Solenn Lefeuvre : vocals (2).
L’Ensemble choral du Bout du Monde directed by Christian Desbordes (11,12).

Plus d’infos

  • Pourquoi l’émeraude+
    • On parle de Noces d’émeraude pour 40 ans de vie commune. « Reflets: » 1eralbum professionnel en 1970. Et, même si j’avais commencé à chanter en 1966, même si j’avais signé mon contrat chez Philips (Universal) en 1967, à la fin de l’année 1969 et le début de 1970, toute ma vie s’est décidée pour moi, et pas seulement musicalement. On peut en dire autant du mouvement autours de la musique celte qui a été déterminé à ce moment-là. Mais les couleurs vertes et bleu-vertes sont aussi mes couleurs fétiches. Besoin de calme dans le speed de la vie urbaine parisienne, si loin de la péninsule noyée dans les bleu-verts, probablement. Et le fait est, ces couleurs dominent plus la Bretagne et les pays celtes que les contrées plus à l’Est. Enfin, avant même de voter pour le candidat écologique René Dumont contre De Gaulle dans les années 60, je trouvais normal que le respect de la nature soit encouragé par les institutions, l’évidence que l’humain en fait partie, autant qu’autre chose, ceci associé à un rêve de progrès scientifiques qui faciliteraient la vie sans la faire disparaître. Mes envies de folk-rock, mes nostalgies de 1970 n’enlèvent rien de mon appétit pour les mixes peu habituels ou inédits.
  • 3e vague+
    • Je ne suis probablement pas le seul à vouloir fortement la dynamique d’une 3ème vague bretonne que le derby semblerait avoir lancée. La transformation (comme on dit en foot) n’est pas encore là. Il y a problème financier. Les industriels bretons ne mesurent pas l’interêt d’un mécenat pour la musique. Ils n’ont d’abord pas mesuré ce que le changement d’image de la Bretagne dans les années 70 et 90 leur a rapporté, comme à toute l’économie bretonne. Le deuxième problème est le temps : je n’ai pas le temps de faire tout ce qu’il faudrait pour promouvoir d’une façon ou d’une autre ma musique.
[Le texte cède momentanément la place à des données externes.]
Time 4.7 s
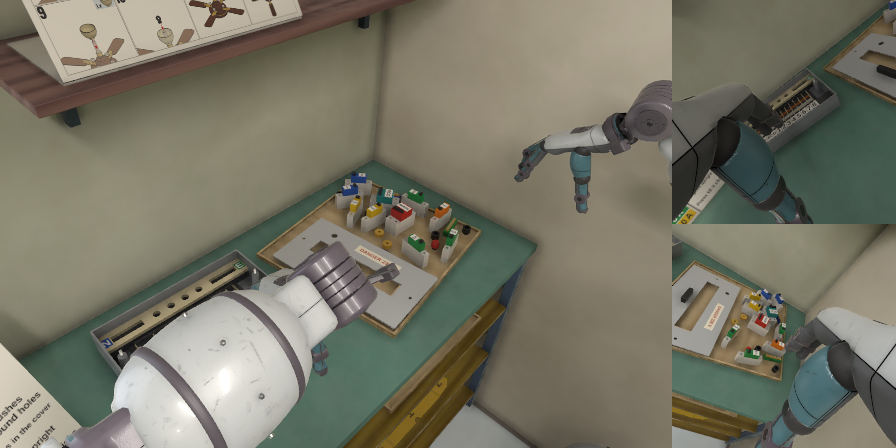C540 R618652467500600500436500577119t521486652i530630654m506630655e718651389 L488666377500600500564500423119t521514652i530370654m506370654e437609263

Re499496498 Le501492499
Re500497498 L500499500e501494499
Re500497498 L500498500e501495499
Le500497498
J’arrivais davantage à le faire dans le passé. Il manque une prise de conscience des « élites » dirigeantes.
  • Méthode+
    • Dans l’ensemble de l’album, et d’ailleurs comme une grosse part de mon travail depuis le milieu des 80s, j’ai travaillé en MAO, musique assistée par ordinateur. J’aime bien cette façon de travailler. J’ai pu peaufiner mes arrangements, rythmiques, structures et autres chaque fois que le planning me le permettait, ceci jusqu’à l’enregistrement lui-même, parfois jusqu’au mixage ! Je peux donc donner aux musiciens choisis des musiques en audio, sur logiciel ou imprimées. Nous avons pu les répéter avant quelquefois de pouvoir déjà  les interpréter sur scène. Il y avait longtemps que je n’avais pas pu faire ça avant d’enregistrer. Mais ce fut possible parce que mes musiciens de scène se sont révélés tout à fait indiqués pour venir sur l’album. Depuis mes tous débuts, j’ai toujours écrit mes propres arrangements. L’écriture peut prendre differentes formes (ordinateur, oral). J’ai trop d’envies musicales, la vie est trop courte, pour des expériences où je me serais fondu dans un groupe. En musique vivante (plus rare en musique classique), les musiciens suggèrent parfois une modification ici ou là, que j’accepte ou laisse tomber. C’est entendu comme ça avec eux. Il s’agit d’interprétation réactive. Je laisse aussi une petite place pour l’improvisation, même si j’interviens dans son orientation. Il est arrivé dans le passé que le jeu de certains musiciens ne réponde pas tout à fait à mes souhaits. Dans ce disque, l’interprétation de tous a répondu à toutes mes attentes, voire plus.
  • Le titre en anglais+
    • Chez moi, il y a trois langues indispensables à mon avis : le Breton, le Français, l’Anglais. Je ne verrais pas d’inconvénient à ce que ces trois langues fassent partie de l’enseignement régulier en Bretagne…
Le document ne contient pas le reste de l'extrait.